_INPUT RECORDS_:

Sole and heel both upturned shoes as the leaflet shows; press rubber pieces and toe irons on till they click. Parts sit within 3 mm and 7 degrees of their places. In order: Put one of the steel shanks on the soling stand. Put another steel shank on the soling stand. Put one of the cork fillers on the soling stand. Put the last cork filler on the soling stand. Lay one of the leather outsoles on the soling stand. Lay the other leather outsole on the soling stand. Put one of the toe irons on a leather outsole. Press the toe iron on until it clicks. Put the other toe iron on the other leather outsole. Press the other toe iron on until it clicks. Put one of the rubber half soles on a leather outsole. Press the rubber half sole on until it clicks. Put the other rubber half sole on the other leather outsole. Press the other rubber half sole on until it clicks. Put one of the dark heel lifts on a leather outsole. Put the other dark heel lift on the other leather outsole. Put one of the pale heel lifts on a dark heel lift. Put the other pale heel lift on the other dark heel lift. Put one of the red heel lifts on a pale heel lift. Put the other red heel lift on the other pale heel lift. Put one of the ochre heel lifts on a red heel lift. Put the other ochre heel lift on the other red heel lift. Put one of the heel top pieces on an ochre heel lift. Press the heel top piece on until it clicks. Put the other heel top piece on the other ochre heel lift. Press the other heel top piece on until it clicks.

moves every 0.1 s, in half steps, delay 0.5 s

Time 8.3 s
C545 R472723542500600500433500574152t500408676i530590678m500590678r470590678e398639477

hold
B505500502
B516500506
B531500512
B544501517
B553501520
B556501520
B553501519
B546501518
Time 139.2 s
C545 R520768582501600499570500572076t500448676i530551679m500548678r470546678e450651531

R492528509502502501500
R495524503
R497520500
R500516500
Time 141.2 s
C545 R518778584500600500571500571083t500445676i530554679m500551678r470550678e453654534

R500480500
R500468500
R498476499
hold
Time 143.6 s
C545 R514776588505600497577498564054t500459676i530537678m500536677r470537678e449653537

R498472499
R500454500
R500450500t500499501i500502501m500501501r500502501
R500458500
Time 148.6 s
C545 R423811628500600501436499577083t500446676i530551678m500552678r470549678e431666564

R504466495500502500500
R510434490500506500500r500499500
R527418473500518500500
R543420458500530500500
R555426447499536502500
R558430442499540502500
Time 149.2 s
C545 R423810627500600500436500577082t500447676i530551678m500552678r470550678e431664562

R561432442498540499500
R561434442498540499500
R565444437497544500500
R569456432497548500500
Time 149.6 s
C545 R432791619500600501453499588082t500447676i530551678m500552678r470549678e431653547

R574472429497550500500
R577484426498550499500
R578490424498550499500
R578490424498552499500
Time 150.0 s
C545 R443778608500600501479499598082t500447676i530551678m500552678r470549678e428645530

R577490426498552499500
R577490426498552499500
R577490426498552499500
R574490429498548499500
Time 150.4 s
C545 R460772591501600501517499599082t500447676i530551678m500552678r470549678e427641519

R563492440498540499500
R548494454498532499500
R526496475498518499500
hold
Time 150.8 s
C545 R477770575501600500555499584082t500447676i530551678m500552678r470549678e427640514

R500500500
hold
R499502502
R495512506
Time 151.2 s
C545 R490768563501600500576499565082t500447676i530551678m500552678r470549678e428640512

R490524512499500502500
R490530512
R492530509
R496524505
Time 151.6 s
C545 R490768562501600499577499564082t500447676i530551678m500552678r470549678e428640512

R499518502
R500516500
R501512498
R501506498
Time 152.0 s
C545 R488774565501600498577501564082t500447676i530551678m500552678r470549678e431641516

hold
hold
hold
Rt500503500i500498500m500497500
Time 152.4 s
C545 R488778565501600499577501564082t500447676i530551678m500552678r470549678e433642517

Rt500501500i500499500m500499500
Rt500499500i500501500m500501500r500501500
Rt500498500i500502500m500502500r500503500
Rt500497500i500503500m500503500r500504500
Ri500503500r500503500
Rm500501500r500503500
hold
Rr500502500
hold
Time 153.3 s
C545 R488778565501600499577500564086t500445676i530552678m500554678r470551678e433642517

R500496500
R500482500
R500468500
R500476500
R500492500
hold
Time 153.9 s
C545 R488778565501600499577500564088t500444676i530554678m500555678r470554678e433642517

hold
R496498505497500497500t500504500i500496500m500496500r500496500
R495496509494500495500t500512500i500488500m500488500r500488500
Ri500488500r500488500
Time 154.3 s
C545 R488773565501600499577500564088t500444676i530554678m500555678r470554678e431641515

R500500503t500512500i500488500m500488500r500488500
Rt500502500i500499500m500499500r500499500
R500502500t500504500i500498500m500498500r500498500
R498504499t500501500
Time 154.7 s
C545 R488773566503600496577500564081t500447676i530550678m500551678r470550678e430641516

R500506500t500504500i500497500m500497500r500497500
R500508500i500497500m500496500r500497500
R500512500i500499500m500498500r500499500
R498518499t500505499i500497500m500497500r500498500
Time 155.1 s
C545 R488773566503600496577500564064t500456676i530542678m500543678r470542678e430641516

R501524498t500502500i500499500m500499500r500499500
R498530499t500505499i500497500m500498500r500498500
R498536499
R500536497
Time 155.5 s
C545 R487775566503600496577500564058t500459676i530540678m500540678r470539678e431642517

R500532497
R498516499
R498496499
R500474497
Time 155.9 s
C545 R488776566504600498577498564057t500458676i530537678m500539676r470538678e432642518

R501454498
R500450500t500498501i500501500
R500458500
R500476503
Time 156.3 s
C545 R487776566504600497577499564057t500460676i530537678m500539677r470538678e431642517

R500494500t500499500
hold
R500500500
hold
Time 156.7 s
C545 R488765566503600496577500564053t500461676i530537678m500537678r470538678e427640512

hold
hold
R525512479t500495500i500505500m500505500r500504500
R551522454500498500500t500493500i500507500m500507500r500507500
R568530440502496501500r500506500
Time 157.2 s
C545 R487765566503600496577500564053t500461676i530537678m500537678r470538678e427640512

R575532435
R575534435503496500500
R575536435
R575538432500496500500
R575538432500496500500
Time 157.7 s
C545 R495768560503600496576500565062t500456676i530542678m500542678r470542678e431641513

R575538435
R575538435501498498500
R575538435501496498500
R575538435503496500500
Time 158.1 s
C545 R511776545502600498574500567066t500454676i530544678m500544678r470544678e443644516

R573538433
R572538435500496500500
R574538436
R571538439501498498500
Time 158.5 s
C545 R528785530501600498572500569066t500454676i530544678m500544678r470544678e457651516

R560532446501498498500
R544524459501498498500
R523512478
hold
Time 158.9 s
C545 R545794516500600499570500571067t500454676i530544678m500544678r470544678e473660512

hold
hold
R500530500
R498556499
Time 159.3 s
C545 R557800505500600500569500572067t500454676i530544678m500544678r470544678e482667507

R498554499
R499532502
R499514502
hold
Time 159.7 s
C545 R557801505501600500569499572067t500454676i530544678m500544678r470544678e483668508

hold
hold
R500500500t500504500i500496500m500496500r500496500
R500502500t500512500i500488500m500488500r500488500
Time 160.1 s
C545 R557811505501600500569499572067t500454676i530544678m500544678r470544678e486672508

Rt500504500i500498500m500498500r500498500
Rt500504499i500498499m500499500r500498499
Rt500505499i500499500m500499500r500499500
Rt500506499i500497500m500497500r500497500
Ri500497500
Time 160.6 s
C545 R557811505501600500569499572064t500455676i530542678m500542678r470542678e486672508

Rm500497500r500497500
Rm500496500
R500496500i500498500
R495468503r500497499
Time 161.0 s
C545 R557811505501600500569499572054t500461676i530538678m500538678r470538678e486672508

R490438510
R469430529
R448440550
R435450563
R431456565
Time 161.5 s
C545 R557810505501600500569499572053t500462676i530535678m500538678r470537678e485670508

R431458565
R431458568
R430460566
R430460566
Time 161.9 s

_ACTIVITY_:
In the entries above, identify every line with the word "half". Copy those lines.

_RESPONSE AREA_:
Sole and heel both upturned shoes as the leaflet shows; press rubber pieces and toe irons on till they click. Parts sit within 3 mm and 7 degrees of their places. In order: Put one of the steel shanks on the soling stand. Put another steel shank on the soling stand. Put one of the cork fillers on the soling stand. Put the last cork filler on the soling stand. Lay one of the leather outsoles on the soling stand. Lay the other leather outsole on the soling stand. Put one of the toe irons on a leather outsole. Press the toe iron on until it clicks. Put the other toe iron on the other leather outsole. Press the other toe iron on until it clicks. Put one of the rubber half soles on a leather outsole. Press the rubber half sole on until it clicks. Put the other rubber half sole on the other leather outsole. Press the other rubber half sole on until it clicks. Put one of the dark heel lifts on a leather outsole. Put the other dark heel lift on the other leather outsole. Put one of the pale heel lifts on a dark heel lift. Put the other pale heel lift on the other dark heel lift. Put one of the red heel lifts on a pale heel lift. Put the other red heel lift on the other pale heel lift. Put one of the ochre heel lifts on a red heel lift. Put the other ochre heel lift on the other red heel lift. Put one of the heel top pieces on an ochre heel lift. Press the heel top piece on until it clicks. Put the other heel top piece on the other ochre heel lift. Press the other heel top piece on until it clicks.
moves every 0.1 s, in half steps, delay 0.5 s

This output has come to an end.